Relevância da pauta social e mudanças de narrativas, transformaram as eleições municipais em um referendo sobre dois tipos de política: uma enfatizando questões de costumes e segurança, a outra temas de saúde, emprego e educação. Acachapante derrotas de candidatos pegando morcego no último vagão do trem bolsonarista, demonstraram claramente a inviabilidade de fidelizar o eleitorado indeciso ou conservadores tradicionais com retórica tóxica, politicagem transacional, fake news ou anúncios contraditórios sobre a covid-19, reformas e medidas para turbinar a economia.
A crise econômica que já dura mais de seis anos com poucas soluções, somou-se a preocupação crescente sobre o impacto da covid-19 na saúde pública, sem nenhuma solução definitiva à vista para os dois problemas e seus desdobramentos. Fatores que motivaram o eleitor a depositar seu voto em candidatos que apresentaram propostas claras ou pelo menos mostraram um histórico de intervenções bem sucedidas em áreas como saúde, educação e emprego. Candidatos à esquerda ou à direita, que optaram por essa narrativa durante a campanha eleitoral, foram eleitos ou obtiveram resultados politicamente importantes, apesar de derrotados nas urnas.

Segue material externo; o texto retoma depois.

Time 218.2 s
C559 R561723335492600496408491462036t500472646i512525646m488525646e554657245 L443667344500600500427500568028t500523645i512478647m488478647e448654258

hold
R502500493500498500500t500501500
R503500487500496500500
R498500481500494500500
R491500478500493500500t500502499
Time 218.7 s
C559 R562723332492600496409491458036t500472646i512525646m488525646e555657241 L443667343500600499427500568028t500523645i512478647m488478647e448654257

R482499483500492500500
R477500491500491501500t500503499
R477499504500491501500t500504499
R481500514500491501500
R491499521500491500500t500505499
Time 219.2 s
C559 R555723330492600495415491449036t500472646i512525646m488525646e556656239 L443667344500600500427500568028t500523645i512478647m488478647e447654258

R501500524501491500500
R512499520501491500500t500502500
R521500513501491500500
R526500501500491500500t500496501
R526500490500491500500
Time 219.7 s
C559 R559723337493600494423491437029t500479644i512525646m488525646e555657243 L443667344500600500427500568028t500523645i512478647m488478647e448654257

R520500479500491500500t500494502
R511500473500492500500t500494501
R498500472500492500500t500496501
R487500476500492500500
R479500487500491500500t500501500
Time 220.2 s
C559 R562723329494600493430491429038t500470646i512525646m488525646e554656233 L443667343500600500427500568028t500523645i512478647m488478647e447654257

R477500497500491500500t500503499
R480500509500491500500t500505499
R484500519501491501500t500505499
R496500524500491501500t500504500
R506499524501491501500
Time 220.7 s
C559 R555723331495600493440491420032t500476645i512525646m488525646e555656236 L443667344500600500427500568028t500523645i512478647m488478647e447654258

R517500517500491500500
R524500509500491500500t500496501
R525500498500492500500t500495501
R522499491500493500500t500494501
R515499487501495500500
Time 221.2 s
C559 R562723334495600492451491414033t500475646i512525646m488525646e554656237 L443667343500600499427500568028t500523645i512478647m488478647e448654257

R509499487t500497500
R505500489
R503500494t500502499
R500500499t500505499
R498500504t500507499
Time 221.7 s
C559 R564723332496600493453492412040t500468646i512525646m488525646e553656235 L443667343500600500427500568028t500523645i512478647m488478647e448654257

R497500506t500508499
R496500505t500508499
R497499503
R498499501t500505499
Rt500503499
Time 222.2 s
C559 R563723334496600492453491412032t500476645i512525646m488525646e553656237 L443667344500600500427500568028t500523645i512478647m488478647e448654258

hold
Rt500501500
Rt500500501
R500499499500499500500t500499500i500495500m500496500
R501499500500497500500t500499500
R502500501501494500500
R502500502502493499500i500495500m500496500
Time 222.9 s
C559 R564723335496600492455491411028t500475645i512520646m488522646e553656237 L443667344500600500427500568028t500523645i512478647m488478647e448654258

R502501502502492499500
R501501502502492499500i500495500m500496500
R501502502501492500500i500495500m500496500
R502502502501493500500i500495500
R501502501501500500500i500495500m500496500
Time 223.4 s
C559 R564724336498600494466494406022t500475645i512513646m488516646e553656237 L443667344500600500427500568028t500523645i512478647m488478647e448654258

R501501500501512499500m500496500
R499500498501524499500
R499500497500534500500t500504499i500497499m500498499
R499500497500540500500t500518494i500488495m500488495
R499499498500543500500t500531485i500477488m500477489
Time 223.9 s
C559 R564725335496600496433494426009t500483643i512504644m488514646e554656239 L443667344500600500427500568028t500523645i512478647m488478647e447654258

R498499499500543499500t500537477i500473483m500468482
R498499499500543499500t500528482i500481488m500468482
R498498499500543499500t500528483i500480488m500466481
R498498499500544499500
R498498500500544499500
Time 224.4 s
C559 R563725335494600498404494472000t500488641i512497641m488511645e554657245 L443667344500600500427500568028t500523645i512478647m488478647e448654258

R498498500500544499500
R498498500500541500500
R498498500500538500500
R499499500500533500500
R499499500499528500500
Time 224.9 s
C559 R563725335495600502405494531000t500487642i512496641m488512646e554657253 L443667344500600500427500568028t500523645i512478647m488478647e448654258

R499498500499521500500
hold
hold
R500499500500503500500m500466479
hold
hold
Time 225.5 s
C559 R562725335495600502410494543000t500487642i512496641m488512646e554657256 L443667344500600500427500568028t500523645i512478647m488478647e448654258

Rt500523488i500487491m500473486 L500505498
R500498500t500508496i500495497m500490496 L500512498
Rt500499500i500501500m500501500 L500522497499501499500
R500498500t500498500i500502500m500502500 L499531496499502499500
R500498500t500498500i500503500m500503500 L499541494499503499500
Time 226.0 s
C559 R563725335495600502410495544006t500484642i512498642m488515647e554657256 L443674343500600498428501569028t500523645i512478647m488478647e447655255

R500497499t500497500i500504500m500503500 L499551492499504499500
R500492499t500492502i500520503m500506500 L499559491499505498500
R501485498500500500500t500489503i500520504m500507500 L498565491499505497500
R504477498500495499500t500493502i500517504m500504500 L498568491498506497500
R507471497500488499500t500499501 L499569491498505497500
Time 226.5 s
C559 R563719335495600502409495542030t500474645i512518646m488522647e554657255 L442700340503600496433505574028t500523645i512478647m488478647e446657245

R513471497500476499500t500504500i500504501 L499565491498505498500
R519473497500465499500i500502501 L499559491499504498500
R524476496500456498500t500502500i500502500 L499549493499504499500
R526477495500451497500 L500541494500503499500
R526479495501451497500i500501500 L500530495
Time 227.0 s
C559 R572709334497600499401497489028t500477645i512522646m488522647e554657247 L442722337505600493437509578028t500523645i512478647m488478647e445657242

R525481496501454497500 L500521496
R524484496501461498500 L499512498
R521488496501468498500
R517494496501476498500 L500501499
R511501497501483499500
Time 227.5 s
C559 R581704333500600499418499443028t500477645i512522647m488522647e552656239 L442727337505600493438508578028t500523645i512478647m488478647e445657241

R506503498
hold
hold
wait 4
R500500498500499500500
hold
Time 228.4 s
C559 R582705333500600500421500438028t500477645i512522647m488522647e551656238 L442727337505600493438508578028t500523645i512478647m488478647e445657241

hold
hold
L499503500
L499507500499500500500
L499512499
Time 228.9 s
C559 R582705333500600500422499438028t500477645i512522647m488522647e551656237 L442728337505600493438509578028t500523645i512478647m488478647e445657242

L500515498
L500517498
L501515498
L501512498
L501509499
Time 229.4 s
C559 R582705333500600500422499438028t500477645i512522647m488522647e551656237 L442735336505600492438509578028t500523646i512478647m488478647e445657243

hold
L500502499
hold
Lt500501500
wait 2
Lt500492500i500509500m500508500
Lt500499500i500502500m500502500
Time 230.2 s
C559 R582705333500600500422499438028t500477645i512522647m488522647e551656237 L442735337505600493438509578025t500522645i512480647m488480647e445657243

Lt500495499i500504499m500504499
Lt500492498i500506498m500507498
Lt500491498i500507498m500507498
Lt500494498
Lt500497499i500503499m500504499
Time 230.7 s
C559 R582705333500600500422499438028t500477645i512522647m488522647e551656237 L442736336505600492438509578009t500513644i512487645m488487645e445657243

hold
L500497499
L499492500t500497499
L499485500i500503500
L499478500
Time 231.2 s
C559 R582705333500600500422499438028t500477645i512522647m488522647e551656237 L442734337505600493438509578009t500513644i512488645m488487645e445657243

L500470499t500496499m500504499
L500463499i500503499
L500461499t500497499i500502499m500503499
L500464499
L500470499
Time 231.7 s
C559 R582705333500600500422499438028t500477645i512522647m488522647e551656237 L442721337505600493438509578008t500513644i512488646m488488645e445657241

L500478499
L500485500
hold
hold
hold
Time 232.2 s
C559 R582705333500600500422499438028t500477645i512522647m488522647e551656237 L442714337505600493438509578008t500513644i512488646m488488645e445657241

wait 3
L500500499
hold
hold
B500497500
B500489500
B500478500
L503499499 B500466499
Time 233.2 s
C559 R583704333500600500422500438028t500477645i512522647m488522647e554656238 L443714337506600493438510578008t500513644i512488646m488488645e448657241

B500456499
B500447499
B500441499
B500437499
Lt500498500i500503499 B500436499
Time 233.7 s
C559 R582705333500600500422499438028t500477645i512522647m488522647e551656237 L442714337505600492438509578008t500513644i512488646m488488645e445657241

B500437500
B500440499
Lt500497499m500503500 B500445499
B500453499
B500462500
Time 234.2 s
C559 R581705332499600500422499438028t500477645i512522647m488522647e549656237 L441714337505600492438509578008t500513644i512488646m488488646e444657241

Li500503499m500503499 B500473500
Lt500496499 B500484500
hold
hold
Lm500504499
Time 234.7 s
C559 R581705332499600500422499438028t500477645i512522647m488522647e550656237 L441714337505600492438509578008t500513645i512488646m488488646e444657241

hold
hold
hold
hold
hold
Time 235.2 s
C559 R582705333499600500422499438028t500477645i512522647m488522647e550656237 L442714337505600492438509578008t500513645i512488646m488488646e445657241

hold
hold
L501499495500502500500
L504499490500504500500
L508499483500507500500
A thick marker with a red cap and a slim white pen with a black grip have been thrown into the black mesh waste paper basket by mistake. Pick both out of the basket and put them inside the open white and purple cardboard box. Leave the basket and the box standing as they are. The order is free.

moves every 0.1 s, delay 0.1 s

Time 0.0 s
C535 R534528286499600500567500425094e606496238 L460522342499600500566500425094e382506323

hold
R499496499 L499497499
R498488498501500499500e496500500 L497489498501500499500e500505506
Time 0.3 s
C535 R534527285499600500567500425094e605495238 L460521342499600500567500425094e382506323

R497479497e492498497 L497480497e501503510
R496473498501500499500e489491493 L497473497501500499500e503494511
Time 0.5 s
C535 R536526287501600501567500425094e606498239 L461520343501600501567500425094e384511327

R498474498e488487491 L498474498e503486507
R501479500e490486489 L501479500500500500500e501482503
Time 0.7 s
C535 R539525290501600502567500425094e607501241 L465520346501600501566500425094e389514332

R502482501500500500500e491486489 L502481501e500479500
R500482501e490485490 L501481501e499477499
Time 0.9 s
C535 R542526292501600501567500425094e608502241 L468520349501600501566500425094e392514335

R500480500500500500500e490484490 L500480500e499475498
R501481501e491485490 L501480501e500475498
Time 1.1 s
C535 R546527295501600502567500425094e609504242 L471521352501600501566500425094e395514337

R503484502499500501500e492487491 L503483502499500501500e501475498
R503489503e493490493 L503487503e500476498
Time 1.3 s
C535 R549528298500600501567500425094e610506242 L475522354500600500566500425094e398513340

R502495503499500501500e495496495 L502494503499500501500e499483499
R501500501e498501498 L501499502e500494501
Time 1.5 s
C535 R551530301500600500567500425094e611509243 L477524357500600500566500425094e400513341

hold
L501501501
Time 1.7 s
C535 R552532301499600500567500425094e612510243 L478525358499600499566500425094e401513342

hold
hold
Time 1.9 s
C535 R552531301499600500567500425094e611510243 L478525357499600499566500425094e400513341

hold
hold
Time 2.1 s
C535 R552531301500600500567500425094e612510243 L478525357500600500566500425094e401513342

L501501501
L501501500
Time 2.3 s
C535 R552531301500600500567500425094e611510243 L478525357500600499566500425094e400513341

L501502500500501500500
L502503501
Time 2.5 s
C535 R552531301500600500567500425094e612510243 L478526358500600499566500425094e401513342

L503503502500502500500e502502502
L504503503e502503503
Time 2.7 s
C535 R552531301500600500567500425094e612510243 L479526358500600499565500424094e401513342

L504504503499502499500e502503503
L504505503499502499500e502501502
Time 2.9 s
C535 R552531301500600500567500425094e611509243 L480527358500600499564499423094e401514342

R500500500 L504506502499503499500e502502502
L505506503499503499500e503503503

Expectativas do eleitorado mudaram o estilo e substância das campanhas de 2020, contrariando a tendência de rotular questões sociais como temas esquerdistas ou enfatizando a predominância do mercado na solução de problemas econômicos, como na bem-sucedida campanha direitista de 2018. Ao analisar a campanha de Bruno Covas em São Paulo, por exemplo, o cientista político Fernando Abrucio, professor da Fundação Getúlio Vargas (FGV), concluiu que “mais de 80% do tempo de TV do candidato foi dedicado a questões sociais”, algo similar a campanha de Guilherme Boulos, contrastando a abordagem de João Doria em 2018, que usou menos da metade do tempo em questões sociais, enfatizando seu quinhão de arauto do antipetismo.
Descolamento da direita tradicional do extremismo e adoção de políticas centro-direitistas, ganhou espaço na disputa por votos com a esquerda, que passa por um processo de renovação e maior diversidade. Eduardo Paes foi enfático ao declarar que “[…] Esse governo que acaba foi ruim na gestão, piorou a vida das pessoas e fez mal a tanta gente”, sentimento imbuído no pronunciamento do seu correligionário Deputado Rodrigo Maia ao afirmar que, “[…] Esse clima de raiva, de muito ódio não fez bem ao Brasil e nem aos cariocas, vamos mudar isso daqui pra frente.” O povo votou por prefeitos da mesma maneira que escolhem um sindico do condomínio, eles querem serviços de qualidade, empatia com problemas do dia-a-dia e, acima de tudo, uma gestão eficaz dos bens comuns.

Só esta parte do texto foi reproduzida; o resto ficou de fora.